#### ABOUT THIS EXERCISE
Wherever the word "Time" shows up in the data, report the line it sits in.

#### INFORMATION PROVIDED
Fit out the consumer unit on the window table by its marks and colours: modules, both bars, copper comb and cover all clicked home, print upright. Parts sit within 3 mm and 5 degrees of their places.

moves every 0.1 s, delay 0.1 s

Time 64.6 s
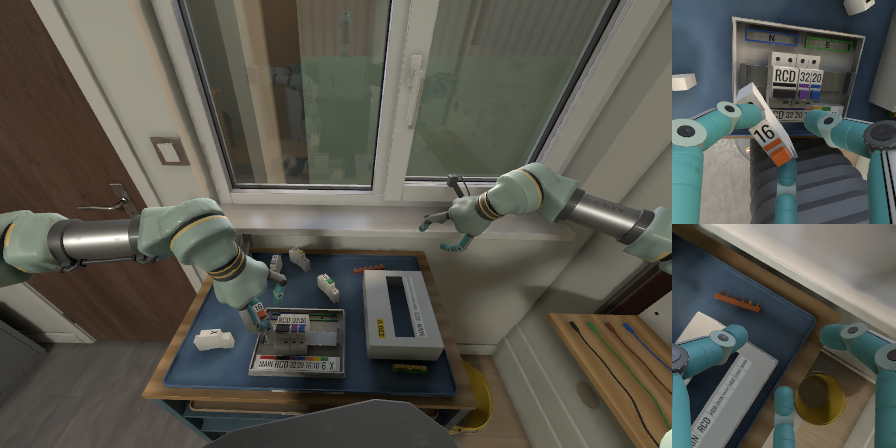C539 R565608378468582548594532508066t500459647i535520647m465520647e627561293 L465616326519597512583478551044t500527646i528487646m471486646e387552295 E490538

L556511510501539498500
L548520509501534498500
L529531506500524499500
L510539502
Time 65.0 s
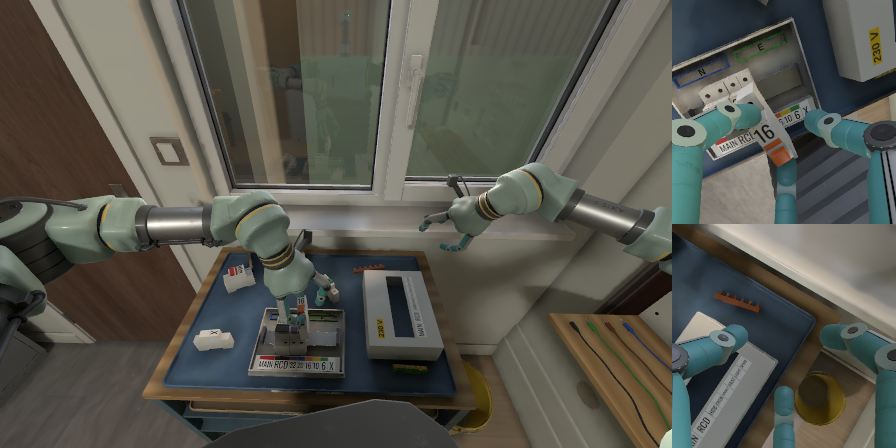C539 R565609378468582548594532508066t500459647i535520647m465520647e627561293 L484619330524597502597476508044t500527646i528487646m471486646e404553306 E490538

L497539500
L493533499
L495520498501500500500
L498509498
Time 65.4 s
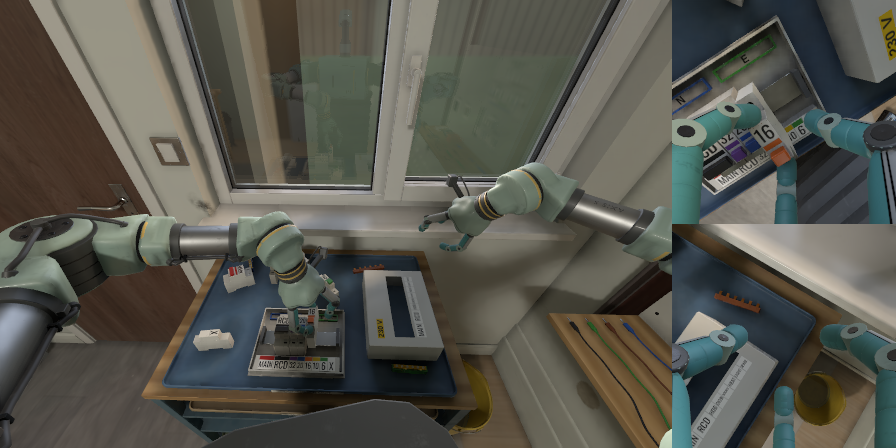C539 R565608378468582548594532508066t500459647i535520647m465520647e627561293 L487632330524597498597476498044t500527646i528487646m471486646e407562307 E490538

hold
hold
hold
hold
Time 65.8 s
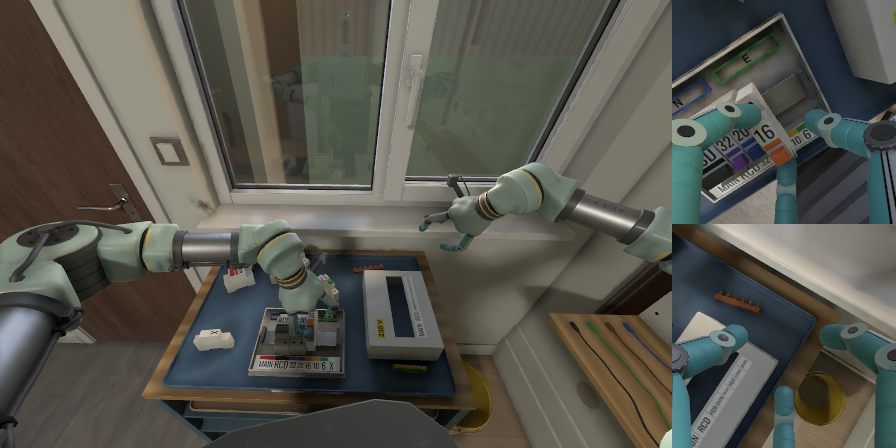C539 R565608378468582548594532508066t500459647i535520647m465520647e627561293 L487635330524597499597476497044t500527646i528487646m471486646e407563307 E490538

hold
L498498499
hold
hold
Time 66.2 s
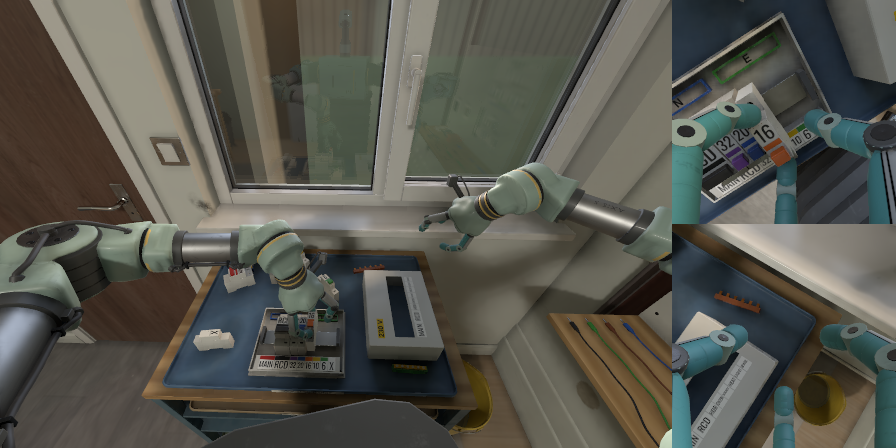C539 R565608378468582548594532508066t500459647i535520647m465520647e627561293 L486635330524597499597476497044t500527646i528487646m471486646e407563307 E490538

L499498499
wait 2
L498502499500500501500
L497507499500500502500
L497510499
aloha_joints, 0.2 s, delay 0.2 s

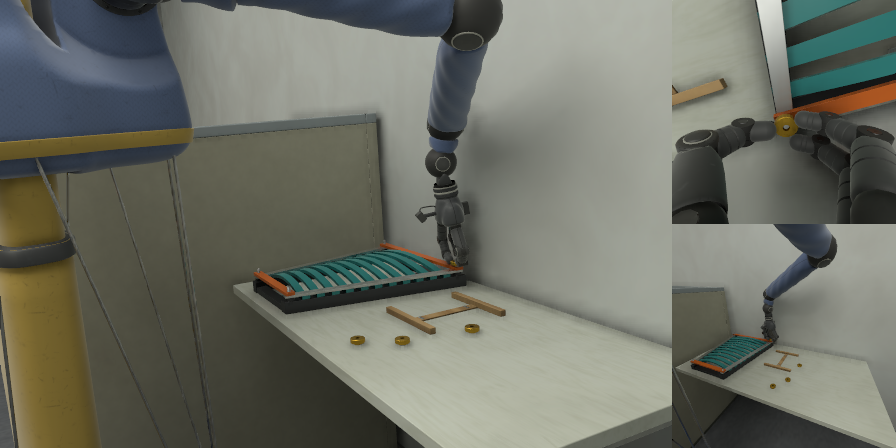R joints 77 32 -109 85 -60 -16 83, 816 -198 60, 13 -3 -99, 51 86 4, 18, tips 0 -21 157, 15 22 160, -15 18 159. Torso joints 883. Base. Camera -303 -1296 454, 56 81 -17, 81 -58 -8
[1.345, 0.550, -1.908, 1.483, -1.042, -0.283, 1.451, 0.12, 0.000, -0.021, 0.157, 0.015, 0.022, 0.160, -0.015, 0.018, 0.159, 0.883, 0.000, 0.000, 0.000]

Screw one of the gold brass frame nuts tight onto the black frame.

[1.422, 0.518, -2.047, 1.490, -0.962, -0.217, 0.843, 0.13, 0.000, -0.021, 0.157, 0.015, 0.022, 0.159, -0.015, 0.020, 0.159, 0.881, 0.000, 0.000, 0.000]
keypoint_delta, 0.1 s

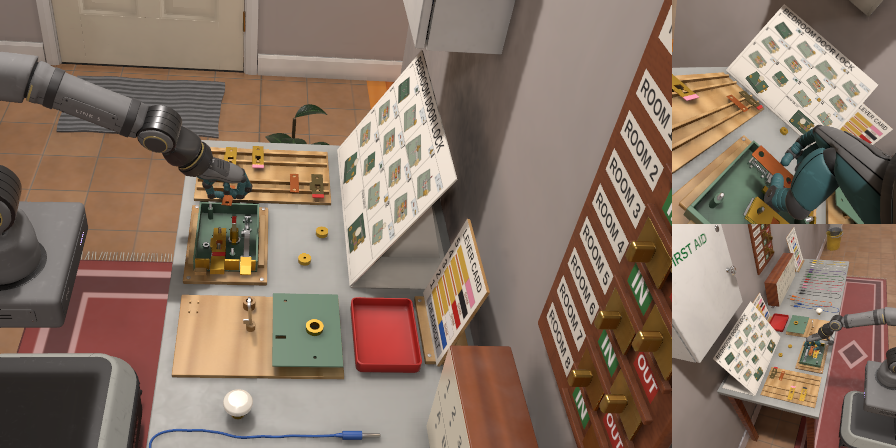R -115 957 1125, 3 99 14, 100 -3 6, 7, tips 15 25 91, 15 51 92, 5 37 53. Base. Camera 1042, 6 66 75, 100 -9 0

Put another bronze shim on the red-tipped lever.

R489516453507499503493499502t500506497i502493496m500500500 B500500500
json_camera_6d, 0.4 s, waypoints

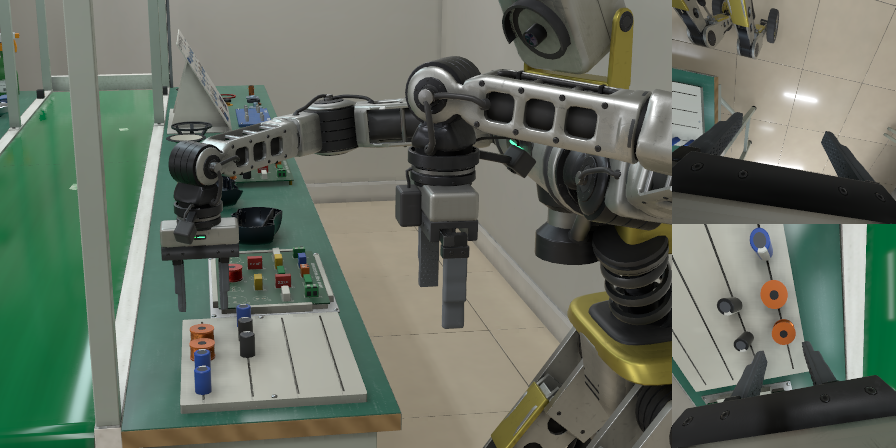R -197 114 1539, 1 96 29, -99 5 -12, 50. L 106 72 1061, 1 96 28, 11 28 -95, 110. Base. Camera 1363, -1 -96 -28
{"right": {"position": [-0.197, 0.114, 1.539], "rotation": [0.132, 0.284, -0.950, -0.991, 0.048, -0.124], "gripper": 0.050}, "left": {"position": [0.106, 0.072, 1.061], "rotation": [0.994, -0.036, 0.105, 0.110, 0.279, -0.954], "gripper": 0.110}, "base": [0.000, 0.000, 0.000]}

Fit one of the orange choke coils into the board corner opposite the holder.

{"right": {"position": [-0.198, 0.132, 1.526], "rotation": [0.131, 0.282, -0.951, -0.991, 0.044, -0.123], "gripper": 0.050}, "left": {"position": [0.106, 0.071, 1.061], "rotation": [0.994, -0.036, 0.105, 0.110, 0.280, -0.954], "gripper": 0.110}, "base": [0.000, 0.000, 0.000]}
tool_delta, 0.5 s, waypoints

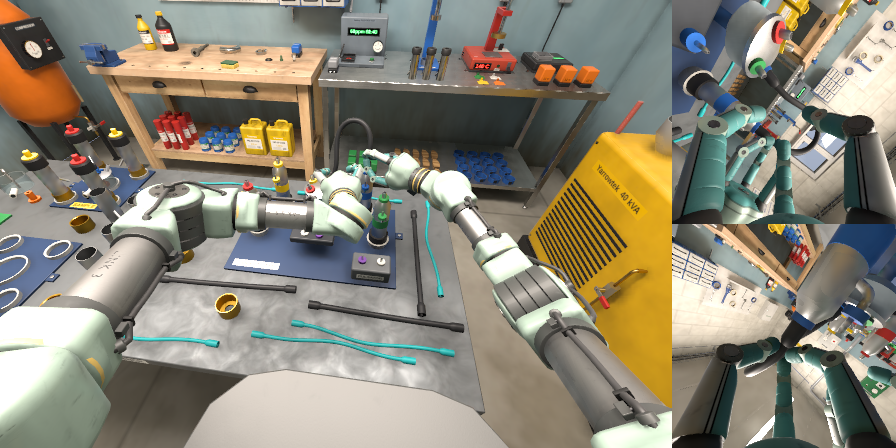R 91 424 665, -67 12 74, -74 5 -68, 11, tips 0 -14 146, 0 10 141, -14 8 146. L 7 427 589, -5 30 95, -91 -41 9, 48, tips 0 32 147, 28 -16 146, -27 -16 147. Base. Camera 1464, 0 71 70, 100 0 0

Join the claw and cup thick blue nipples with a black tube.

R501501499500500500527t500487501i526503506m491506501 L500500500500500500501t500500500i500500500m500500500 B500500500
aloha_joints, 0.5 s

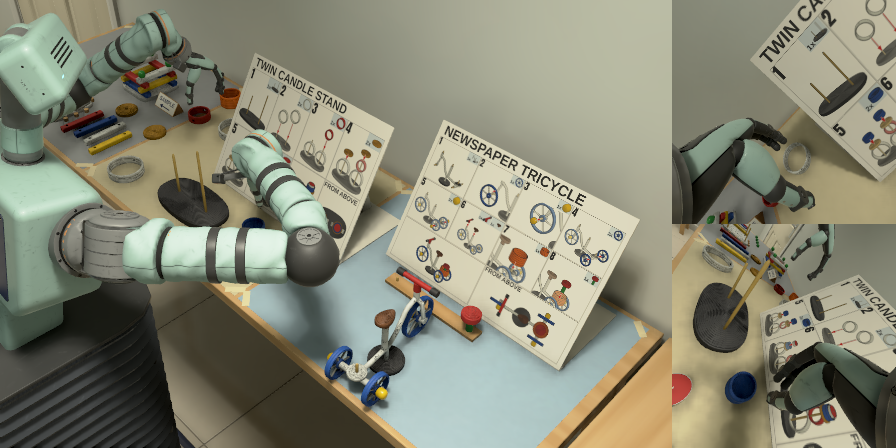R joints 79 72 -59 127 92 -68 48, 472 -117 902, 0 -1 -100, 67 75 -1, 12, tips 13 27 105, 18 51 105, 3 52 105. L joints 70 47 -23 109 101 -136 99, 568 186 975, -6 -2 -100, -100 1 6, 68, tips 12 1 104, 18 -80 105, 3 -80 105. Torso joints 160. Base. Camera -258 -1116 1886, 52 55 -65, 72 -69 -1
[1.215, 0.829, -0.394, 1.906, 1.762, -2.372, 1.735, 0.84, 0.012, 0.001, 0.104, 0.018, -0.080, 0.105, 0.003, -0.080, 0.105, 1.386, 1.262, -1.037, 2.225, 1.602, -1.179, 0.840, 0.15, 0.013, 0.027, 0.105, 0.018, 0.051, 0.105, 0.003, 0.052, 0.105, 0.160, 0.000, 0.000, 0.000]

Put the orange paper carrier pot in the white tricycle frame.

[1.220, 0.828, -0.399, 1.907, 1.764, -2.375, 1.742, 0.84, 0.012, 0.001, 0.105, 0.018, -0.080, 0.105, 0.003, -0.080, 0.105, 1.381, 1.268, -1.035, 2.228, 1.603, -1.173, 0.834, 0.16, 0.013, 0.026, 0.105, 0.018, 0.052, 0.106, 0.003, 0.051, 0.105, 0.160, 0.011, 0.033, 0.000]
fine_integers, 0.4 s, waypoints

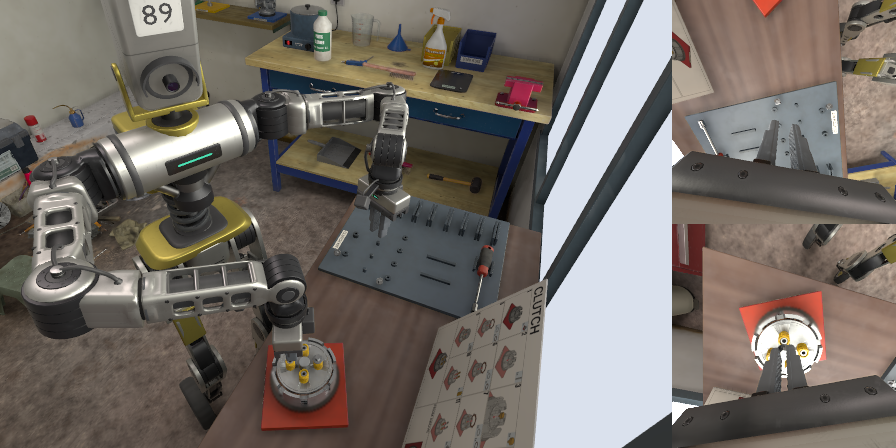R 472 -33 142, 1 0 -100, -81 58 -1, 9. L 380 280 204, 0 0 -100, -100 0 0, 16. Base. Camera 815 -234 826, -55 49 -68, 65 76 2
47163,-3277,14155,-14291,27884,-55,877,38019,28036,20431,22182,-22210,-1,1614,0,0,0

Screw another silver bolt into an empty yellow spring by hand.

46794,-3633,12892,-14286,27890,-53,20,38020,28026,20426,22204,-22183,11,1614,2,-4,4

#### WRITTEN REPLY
Time 64.6 s
Time 65.0 s
Time 65.4 s
Time 65.8 s
Time 66.2 s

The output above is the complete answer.